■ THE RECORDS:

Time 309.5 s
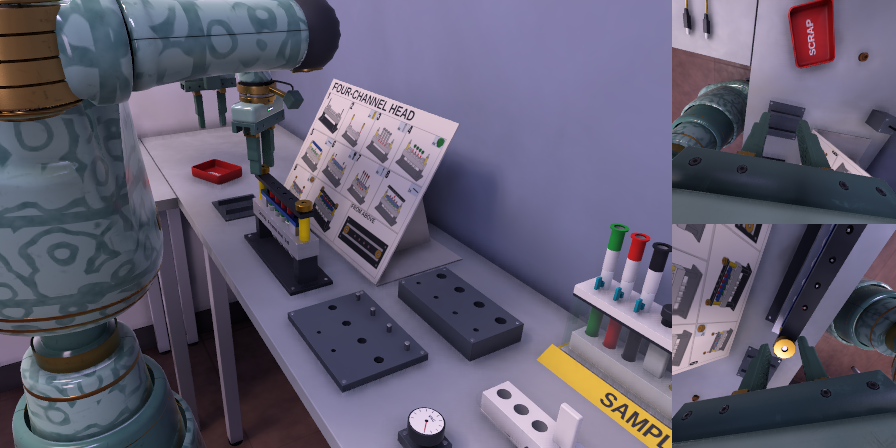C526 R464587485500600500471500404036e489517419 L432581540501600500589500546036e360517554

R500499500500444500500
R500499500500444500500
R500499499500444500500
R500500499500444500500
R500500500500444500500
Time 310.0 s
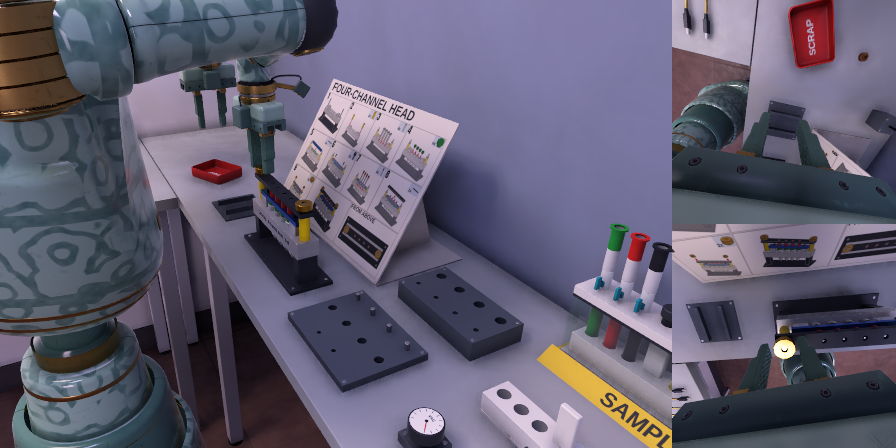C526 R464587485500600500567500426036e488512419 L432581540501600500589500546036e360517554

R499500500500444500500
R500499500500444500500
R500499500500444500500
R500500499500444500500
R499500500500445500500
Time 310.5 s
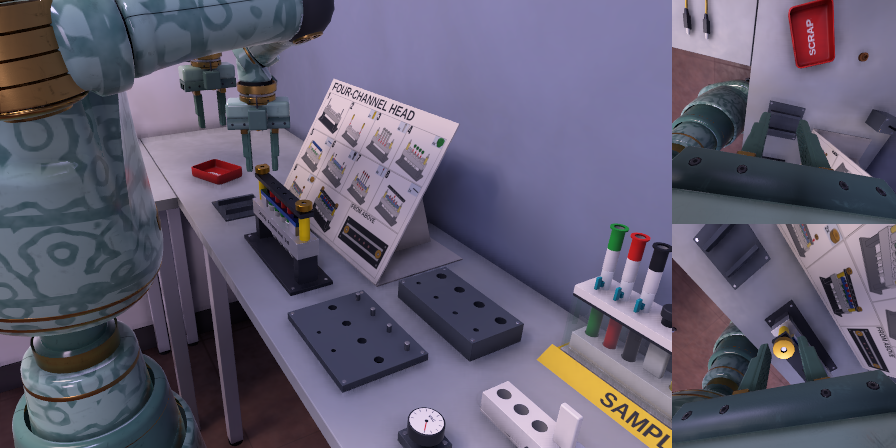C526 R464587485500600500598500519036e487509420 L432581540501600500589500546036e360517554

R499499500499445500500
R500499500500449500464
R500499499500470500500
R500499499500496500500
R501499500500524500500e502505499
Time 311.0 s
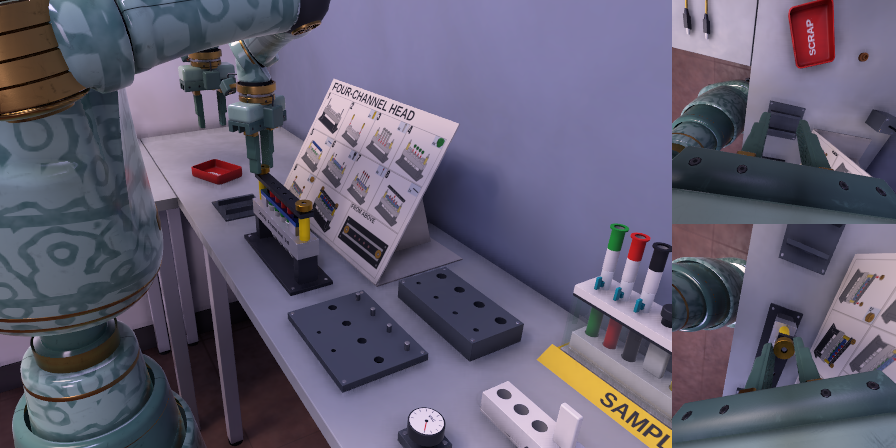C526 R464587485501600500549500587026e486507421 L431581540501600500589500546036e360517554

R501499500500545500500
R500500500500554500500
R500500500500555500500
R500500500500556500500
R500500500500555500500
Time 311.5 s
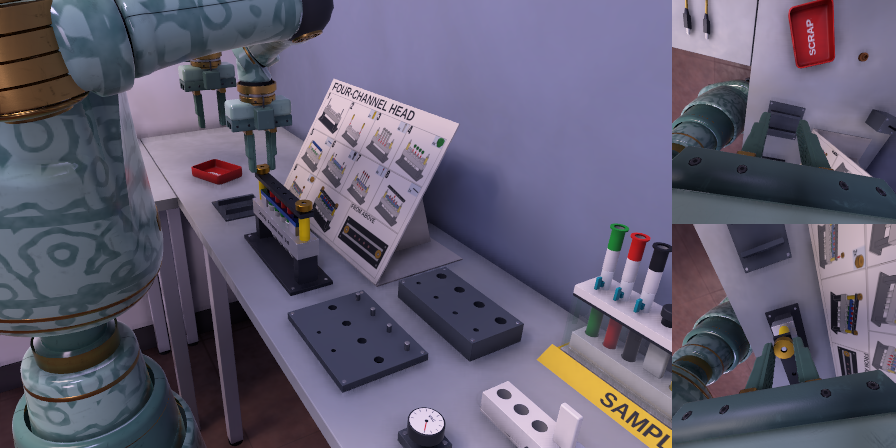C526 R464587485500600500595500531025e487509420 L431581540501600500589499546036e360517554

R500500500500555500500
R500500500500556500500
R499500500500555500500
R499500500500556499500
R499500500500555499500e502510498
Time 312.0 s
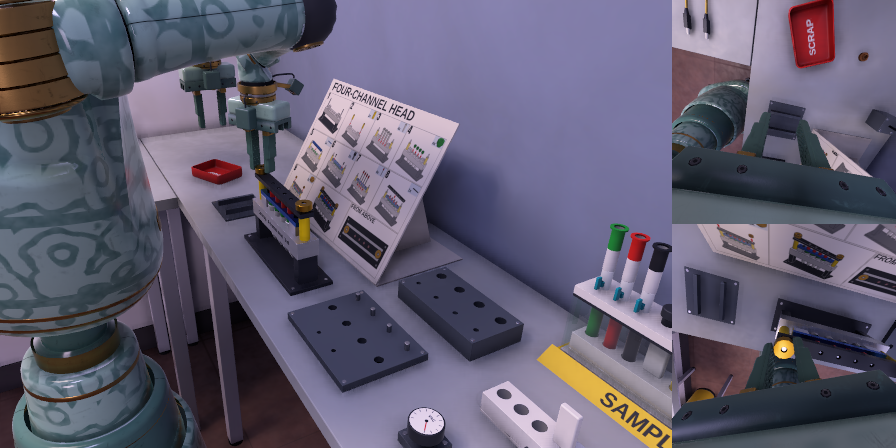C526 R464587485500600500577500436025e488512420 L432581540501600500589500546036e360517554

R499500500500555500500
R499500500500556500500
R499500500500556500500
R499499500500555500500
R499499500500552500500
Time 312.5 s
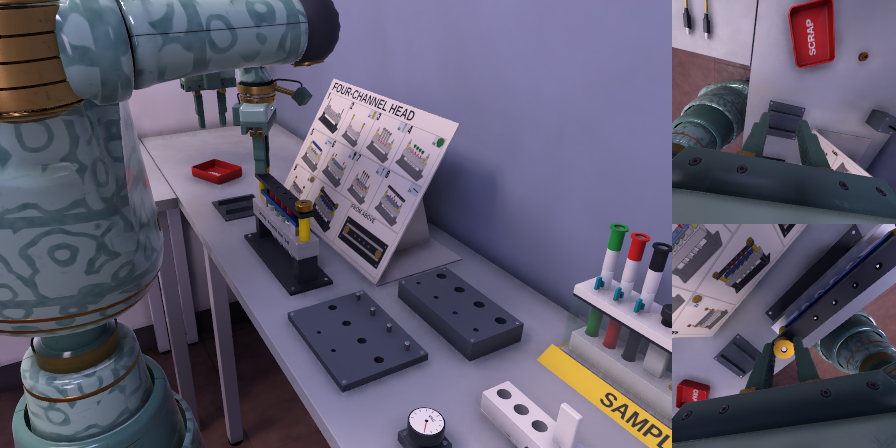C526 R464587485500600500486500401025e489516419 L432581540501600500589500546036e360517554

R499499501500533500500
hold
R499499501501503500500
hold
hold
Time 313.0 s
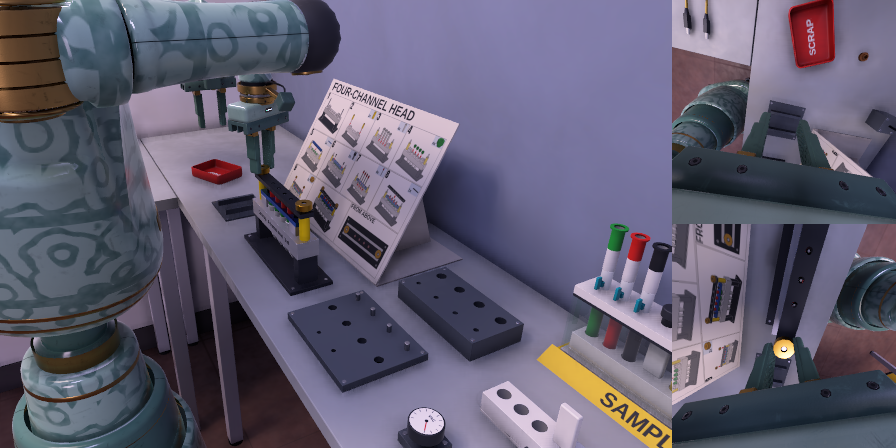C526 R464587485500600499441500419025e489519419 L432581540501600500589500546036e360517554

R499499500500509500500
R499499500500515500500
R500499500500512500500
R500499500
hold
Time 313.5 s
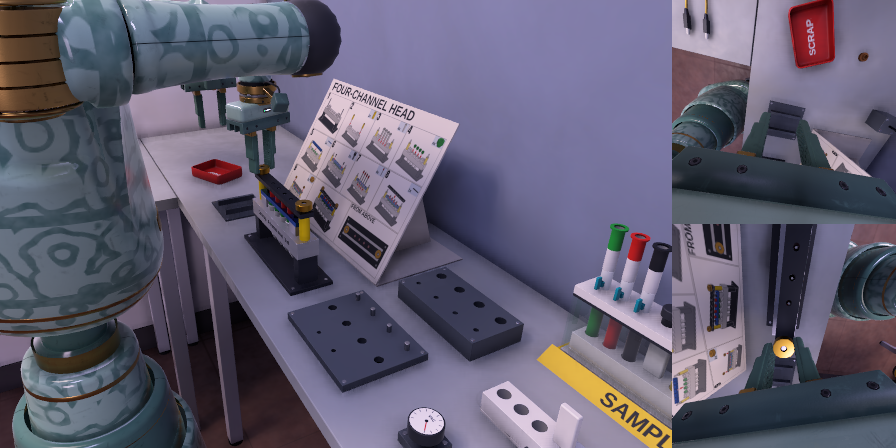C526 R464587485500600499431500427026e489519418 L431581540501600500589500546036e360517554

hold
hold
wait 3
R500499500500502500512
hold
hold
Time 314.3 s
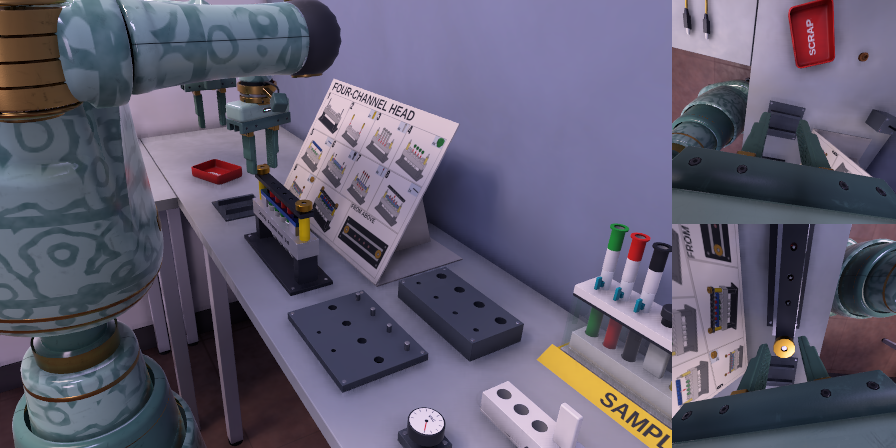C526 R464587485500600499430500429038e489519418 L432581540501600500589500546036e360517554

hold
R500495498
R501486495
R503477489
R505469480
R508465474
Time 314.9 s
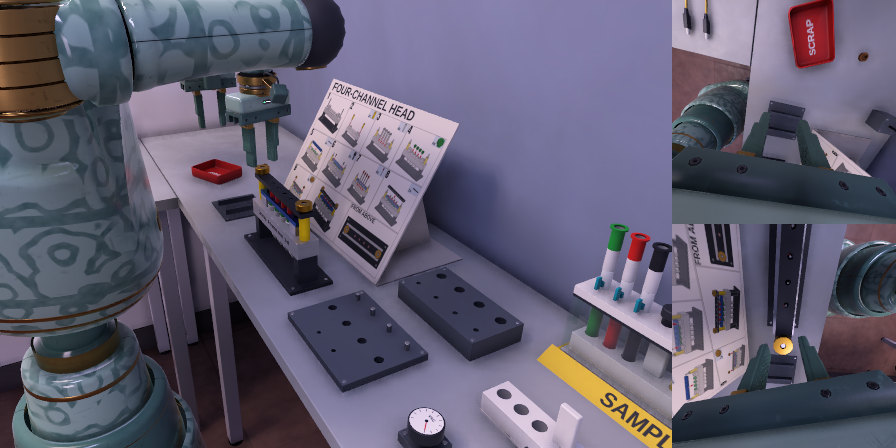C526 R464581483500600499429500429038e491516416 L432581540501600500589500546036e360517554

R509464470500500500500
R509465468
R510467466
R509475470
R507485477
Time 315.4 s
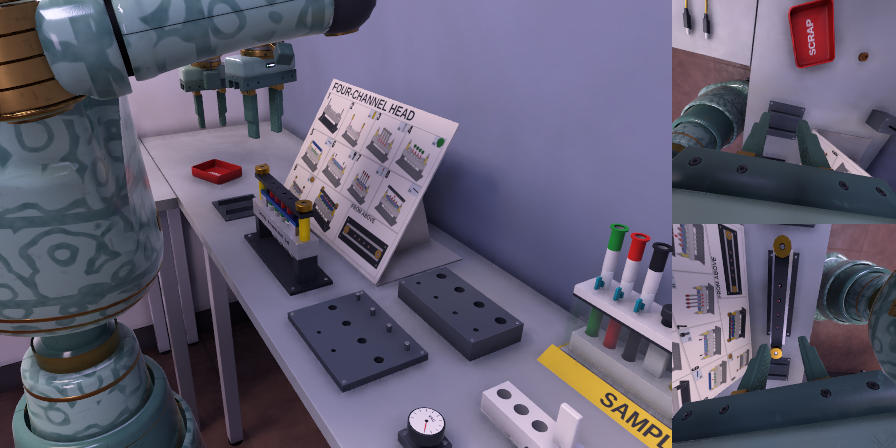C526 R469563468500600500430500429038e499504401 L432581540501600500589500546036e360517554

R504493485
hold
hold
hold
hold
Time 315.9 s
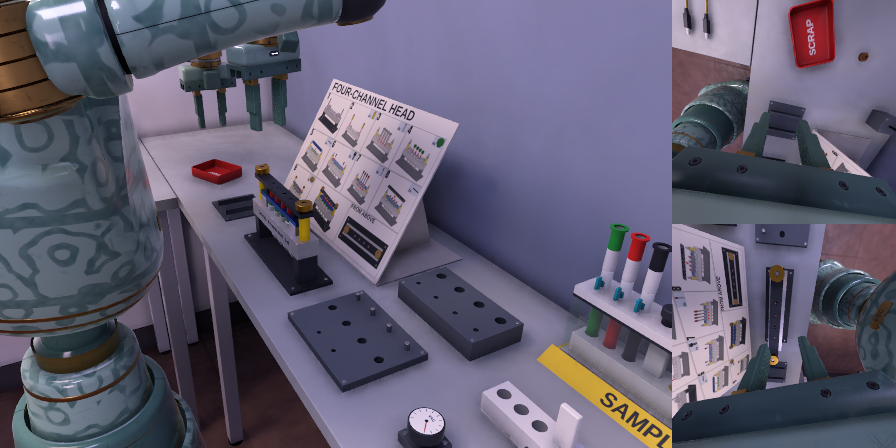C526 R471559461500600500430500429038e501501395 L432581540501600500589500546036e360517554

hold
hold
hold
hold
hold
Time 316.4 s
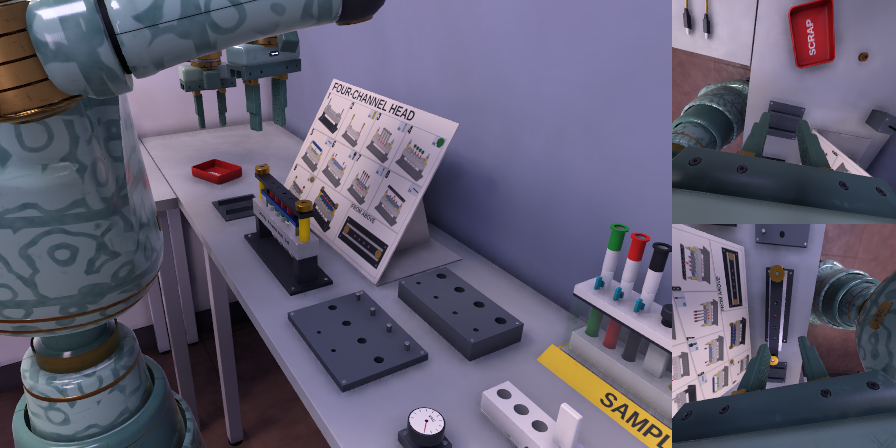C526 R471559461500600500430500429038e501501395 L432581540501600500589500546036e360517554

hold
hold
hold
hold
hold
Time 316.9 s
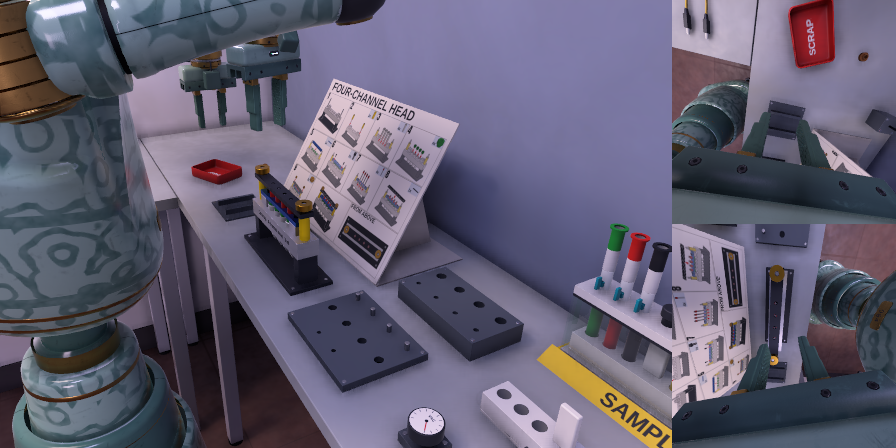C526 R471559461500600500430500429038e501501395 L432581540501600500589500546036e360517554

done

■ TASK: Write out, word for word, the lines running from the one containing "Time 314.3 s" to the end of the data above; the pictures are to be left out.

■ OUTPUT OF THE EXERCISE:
Time 314.3 s
C526 R464587485500600499430500429038e489519418 L432581540501600500589500546036e360517554

hold
R500495498
R501486495
R503477489
R505469480
R508465474
Time 314.9 s
C526 R464581483500600499429500429038e491516416 L432581540501600500589500546036e360517554

R509464470500500500500
R509465468
R510467466
R509475470
R507485477
Time 315.4 s
C526 R469563468500600500430500429038e499504401 L432581540501600500589500546036e360517554

R504493485
hold
hold
hold
hold
Time 315.9 s
C526 R471559461500600500430500429038e501501395 L432581540501600500589500546036e360517554

hold
hold
hold
hold
hold
Time 316.4 s
C526 R471559461500600500430500429038e501501395 L432581540501600500589500546036e360517554

hold
hold
hold
hold
hold
Time 316.9 s
C526 R471559461500600500430500429038e501501395 L432581540501600500589500546036e360517554

done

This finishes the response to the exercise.